Отец… Колесный мастер Анри Ивер, умерший когда Гийому было восемь лет, добряк, не любивший войну и отшлепавший сына, когда тот заявил отцу, что хочет стать солдатом.
А он сам сейчас почти на десять лет старше, чем был его отец, когда отдал Богу душу!
И что за мысли лезут ему в голову?
Комендант вгрызся в каравай, вспомнил, что не прочел молитву перед едой, но только махнул рукой.
В харчевню входили люди, о чем-то весело переговаривались, звенели серебром, щипали служанок – те в ответ взвизгивали нарочито громко. Многие узнавали коменданта, приветствовали его, тот кивал, односложно отвечая. Кувшин меж тем быстро пустел. Он опрокидывал кружку за кружкой, и незаметно показалось дно в кувшине, а затем и во втором. И уходила куда-то тяжесть, что владела душой, и забывалось то, что наполняло сердце мраком.
…С какого-то момента он перестал осознавать и помнить, что происходит с ним. Память сохранила только отдельные картины, словно выхваченные из темноты вспышками молнии.
…На коленях его сидит та самая служанка. Играя глазками, она тянет сидр из кружки, поднесенной ей Ивером, в то время как другая его рука шарит у нее под подолом. Вот уже служанка, висит у него на шее, что-то жарко шепча ему в ухо, а от стола отступает другая ее товарка, с округлившимися глазами, прикрывая дрожащими руками разорванную до пупа блузку.
…Его приятель Жак с угодливо – испуганным лицом пятится прочь; позади него столпились посетители, чьи лица мешает различить эта проклятая дымка. При этом, в руке Гийом зачем-то держит обнаженный меч.
Это было последнее, что сохранилось в его памяти…
* * *Вокулер. Четыре дня спустя.Закатное солнце, бившее в окно, бросало оранжевые отсветы на стены, листы бумаги на столе, на осунувшееся, небритое лицо Антуана де Камдье. Бальи сидел, обхватив голову руками, весь уйдя в тягостные мысли.
Господи, ну почему этому надо было случиться именно в его бальяже, за что ему такое наказание?! Ведь в округе не было особой нищеты в сравнении с соседями, и дворяне особо не лютовали, и прево.[3]
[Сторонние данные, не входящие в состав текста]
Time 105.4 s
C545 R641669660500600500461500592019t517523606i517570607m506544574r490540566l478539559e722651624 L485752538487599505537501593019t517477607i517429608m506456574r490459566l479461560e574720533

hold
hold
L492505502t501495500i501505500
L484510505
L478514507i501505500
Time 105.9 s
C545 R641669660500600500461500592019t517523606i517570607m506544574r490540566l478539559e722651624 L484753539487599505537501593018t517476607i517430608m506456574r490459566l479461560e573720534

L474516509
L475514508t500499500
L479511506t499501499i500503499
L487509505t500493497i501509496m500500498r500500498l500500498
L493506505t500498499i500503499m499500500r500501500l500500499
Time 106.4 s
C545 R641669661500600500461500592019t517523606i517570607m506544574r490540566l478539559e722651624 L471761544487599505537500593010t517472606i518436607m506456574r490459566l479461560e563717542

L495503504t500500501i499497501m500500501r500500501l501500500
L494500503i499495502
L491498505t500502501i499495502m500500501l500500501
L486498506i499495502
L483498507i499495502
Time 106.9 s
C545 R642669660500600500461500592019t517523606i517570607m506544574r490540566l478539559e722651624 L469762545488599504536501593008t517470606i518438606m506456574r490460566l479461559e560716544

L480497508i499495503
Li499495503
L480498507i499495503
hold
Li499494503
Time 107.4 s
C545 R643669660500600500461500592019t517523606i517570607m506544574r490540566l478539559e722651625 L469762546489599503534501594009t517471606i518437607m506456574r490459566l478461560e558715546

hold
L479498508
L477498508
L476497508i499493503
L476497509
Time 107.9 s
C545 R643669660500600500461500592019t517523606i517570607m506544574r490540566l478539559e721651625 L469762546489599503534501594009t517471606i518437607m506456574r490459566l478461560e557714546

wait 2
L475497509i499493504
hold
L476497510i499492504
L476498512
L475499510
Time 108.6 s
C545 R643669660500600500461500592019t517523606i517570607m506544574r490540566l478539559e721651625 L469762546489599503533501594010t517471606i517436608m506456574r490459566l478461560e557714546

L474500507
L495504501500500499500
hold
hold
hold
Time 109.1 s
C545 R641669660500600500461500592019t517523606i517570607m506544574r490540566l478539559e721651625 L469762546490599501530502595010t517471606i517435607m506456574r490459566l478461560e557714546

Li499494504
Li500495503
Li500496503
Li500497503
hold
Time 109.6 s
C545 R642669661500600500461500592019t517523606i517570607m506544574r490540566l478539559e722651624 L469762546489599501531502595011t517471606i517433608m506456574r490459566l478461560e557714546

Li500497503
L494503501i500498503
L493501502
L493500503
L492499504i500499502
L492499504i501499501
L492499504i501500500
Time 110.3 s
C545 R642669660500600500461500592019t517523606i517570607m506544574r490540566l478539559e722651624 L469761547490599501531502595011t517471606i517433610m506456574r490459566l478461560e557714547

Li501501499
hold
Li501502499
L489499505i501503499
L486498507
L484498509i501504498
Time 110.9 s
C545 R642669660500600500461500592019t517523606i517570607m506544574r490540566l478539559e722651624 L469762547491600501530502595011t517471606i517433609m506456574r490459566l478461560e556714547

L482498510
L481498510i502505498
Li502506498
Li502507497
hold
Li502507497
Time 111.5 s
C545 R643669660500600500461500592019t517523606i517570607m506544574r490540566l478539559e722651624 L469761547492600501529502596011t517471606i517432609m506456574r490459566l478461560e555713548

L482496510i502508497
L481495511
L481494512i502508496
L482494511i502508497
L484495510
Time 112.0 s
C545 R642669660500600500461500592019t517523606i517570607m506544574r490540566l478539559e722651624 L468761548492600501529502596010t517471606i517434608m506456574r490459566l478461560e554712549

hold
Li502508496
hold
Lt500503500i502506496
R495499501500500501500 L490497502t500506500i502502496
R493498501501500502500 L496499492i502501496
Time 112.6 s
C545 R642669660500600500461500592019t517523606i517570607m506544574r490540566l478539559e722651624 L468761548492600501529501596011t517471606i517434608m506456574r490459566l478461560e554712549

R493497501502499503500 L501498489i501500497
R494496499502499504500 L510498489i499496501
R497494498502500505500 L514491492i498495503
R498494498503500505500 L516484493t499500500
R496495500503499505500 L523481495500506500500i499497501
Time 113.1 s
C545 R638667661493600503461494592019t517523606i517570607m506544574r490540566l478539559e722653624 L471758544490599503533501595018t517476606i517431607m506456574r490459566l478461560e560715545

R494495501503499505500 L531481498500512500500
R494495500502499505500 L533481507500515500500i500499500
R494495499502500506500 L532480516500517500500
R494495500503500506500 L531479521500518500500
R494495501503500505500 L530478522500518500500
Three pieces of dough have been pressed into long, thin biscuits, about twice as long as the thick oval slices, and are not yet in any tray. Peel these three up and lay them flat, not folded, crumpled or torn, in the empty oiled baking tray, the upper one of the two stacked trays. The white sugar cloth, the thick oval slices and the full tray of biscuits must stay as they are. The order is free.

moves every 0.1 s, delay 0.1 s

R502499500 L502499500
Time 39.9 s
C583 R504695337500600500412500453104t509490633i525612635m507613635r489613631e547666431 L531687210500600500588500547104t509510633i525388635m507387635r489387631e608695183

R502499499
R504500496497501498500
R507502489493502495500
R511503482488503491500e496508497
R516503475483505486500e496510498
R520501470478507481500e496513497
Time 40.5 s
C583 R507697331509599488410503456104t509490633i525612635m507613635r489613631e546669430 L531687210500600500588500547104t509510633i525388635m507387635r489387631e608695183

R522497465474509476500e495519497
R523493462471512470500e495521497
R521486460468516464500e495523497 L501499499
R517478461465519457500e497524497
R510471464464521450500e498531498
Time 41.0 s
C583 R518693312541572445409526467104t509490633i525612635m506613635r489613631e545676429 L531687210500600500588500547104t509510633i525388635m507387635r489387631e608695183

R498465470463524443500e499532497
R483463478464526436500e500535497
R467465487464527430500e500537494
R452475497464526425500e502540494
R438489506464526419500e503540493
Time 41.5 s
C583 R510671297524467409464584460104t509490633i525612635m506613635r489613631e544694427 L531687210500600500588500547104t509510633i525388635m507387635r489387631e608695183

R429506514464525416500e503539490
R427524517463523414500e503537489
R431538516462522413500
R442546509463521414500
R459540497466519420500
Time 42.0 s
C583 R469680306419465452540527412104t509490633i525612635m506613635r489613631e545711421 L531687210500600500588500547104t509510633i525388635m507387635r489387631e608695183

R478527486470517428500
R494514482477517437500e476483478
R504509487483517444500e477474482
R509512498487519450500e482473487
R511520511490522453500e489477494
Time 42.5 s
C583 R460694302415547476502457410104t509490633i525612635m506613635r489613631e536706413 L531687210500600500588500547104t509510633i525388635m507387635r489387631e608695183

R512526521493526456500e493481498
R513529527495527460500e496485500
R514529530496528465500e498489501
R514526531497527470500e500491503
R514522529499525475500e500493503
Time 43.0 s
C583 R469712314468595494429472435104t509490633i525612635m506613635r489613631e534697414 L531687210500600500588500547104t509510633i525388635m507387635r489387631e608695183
не так чтобы лихоимствовали. Здешний народ, конечно, подкосила война с империей, но то было уже пять лет назад.
Как все таки скверно получилось! С самого начала все пошло вкривь и вкось. Часа через полтора после ухода отца Жоржа и коменданта к нему явился весьма взволнованный городской эшвен[4] Симон Павель и сообщил, что среди жителей Вокулера пошли разговоры о появлении в Лотарингии сына покойного короля Людовика Х, вовсе не умершего будто во младенчестве, как было объявлено три десятка лет назад, а спрятанного верными слугами отца, дабы избежать козней врагов. И теперь принц собирает войско, желая вернуть себе корону. В двух словах поведав эшвену о разыгравшемся бунте и наказав немедленно сообщать любые подозрительные известия, бальи принялся лихорадочно обдумывать: не связан ли как-то бунт с этим, сулящим возможно еще большие неприятности, слухом, и – чем черт не шутит – не происки ли все это давнего врага: императора Карла Богемского.[5]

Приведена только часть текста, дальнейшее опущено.